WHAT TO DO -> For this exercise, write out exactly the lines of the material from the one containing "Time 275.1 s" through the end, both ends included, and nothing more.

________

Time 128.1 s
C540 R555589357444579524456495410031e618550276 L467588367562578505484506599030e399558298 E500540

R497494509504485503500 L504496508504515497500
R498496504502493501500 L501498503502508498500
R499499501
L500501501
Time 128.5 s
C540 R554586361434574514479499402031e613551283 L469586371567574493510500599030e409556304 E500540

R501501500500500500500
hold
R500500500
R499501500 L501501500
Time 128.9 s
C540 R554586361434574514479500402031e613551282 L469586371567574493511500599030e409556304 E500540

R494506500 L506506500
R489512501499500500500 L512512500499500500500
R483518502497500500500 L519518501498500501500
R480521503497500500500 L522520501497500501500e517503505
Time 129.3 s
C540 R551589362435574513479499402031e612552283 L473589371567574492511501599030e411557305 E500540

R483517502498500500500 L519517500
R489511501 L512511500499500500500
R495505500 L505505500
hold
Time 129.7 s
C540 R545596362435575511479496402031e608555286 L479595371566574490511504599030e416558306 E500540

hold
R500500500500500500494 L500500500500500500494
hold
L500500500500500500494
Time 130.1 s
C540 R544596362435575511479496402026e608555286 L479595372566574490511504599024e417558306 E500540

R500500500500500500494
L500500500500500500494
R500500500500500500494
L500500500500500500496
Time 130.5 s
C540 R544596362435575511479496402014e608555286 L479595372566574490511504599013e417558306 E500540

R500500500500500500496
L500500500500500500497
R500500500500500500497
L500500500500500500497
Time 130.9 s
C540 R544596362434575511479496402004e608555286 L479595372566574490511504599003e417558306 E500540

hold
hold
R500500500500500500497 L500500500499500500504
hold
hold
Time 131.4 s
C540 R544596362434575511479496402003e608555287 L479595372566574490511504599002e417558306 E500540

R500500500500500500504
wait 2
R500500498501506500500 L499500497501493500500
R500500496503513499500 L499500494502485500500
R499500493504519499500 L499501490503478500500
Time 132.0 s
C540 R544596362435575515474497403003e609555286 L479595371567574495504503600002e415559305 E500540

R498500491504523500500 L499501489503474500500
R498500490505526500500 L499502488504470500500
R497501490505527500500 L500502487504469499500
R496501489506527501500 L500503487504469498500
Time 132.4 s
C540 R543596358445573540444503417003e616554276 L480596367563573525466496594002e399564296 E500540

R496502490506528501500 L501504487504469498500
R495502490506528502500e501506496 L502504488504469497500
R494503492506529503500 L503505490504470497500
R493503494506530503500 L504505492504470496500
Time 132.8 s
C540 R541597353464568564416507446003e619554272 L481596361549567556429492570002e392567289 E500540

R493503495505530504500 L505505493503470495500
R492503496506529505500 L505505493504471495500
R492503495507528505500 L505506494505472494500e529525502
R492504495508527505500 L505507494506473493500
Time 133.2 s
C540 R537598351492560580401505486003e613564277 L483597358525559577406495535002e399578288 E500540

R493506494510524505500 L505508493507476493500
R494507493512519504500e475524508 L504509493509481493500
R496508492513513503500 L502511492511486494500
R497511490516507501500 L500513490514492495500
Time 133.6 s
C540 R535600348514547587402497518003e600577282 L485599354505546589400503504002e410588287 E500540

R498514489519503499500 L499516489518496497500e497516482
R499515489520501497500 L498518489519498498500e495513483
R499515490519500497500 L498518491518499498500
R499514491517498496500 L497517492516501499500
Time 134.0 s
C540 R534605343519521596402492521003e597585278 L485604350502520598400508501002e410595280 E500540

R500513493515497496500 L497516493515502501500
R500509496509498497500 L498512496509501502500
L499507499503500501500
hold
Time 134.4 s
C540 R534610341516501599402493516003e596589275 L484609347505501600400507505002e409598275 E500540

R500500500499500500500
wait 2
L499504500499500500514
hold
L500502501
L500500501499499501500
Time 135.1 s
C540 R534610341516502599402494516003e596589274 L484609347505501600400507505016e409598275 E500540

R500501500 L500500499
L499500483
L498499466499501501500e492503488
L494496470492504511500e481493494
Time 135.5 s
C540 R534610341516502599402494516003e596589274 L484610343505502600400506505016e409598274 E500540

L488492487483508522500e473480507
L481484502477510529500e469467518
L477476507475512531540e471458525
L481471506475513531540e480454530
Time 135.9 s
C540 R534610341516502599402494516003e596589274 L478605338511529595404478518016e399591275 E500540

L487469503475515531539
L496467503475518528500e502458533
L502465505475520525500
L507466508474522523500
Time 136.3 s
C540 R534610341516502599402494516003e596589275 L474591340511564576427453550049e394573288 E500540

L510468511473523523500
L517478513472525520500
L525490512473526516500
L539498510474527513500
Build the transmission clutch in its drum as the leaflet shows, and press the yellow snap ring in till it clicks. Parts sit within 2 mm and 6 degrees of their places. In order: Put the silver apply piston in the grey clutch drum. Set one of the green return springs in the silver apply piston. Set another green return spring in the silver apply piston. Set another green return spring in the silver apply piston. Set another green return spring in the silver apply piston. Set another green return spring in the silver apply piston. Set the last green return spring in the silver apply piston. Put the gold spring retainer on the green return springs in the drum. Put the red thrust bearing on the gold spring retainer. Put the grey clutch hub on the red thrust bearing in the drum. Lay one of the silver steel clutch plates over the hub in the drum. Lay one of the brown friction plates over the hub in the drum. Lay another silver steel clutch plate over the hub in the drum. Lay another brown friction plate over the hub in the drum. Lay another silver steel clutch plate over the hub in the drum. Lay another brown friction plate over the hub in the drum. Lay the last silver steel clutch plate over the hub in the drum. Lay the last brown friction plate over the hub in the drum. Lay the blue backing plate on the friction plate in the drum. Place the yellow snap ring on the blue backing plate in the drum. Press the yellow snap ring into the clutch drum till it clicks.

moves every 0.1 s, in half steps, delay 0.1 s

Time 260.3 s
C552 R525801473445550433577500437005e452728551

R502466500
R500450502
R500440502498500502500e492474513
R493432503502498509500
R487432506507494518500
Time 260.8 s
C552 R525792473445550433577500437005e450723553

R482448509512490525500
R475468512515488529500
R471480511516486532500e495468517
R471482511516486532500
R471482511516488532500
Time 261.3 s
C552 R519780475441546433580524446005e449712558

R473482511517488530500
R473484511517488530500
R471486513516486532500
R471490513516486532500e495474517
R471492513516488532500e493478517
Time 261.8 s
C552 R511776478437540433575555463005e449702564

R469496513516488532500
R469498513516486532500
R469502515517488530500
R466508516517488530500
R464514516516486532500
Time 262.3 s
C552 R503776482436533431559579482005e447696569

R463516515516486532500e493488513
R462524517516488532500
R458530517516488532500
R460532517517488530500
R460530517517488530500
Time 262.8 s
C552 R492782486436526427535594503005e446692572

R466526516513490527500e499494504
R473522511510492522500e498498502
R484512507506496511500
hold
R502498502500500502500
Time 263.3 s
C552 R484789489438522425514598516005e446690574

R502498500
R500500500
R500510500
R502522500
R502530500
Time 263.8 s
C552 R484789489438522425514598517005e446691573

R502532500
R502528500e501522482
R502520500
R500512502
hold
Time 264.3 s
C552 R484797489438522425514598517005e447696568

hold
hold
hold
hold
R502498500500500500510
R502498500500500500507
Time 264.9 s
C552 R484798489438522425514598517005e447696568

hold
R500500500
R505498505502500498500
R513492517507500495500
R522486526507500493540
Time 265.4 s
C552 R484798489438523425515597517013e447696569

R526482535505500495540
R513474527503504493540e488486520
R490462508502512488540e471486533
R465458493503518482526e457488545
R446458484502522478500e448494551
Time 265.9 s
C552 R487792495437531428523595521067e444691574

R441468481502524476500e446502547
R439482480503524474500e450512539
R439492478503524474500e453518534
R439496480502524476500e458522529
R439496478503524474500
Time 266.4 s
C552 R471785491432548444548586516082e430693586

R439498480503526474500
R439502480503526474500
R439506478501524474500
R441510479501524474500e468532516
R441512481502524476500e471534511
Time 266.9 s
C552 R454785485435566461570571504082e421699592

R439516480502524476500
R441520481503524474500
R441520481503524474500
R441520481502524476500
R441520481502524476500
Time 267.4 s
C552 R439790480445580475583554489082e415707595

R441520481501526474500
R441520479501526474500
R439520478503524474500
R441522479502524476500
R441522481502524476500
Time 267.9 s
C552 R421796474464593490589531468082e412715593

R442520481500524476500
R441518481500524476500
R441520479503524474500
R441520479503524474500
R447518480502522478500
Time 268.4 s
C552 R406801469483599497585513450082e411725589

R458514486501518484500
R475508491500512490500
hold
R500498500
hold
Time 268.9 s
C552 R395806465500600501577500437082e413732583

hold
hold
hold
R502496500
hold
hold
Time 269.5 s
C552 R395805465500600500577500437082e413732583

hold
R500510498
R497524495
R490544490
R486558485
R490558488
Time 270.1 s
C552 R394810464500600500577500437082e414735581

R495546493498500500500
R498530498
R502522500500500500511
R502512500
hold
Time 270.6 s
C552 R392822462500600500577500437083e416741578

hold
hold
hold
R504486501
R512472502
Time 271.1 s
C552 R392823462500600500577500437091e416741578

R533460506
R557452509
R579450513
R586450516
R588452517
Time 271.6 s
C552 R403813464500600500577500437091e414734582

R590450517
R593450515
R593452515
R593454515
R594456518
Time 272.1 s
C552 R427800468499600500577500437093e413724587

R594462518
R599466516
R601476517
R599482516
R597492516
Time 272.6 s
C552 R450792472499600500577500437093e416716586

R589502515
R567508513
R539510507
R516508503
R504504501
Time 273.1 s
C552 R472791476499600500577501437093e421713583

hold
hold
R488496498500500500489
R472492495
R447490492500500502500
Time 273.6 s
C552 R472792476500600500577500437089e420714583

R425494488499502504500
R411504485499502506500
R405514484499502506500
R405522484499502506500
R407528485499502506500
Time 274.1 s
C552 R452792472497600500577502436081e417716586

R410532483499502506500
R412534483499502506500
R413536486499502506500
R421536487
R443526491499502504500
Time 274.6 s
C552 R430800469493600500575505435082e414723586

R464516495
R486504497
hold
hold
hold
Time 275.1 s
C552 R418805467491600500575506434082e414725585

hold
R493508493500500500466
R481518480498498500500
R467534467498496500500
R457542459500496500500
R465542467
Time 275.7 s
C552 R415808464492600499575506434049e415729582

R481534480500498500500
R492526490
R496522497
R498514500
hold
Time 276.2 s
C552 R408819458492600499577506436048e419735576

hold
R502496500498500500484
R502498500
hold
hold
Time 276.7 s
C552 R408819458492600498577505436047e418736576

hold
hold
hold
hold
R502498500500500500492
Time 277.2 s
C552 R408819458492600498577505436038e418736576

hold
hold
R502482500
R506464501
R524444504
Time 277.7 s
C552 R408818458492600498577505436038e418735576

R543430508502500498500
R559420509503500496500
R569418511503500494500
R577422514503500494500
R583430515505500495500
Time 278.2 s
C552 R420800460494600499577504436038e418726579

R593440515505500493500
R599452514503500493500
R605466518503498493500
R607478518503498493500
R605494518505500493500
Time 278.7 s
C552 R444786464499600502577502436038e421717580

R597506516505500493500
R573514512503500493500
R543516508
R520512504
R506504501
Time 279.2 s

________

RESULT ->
Time 275.1 s
C552 R418805467491600500575506434082e414725585

hold
R493508493500500500466
R481518480498498500500
R467534467498496500500
R457542459500496500500
R465542467
Time 275.7 s
C552 R415808464492600499575506434049e415729582

R481534480500498500500
R492526490
R496522497
R498514500
hold
Time 276.2 s
C552 R408819458492600499577506436048e419735576

hold
R502496500498500500484
R502498500
hold
hold
Time 276.7 s
C552 R408819458492600498577505436047e418736576

hold
hold
hold
hold
R502498500500500500492
Time 277.2 s
C552 R408819458492600498577505436038e418736576

hold
hold
R502482500
R506464501
R524444504
Time 277.7 s
C552 R408818458492600498577505436038e418735576

R543430508502500498500
R559420509503500496500
R569418511503500494500
R577422514503500494500
R583430515505500495500
Time 278.2 s
C552 R420800460494600499577504436038e418726579

R593440515505500493500
R599452514503500493500
R605466518503498493500
R607478518503498493500
R605494518505500493500
Time 278.7 s
C552 R444786464499600502577502436038e421717580

R597506516505500493500
R573514512503500493500
R543516508
R520512504
R506504501
Time 279.2 s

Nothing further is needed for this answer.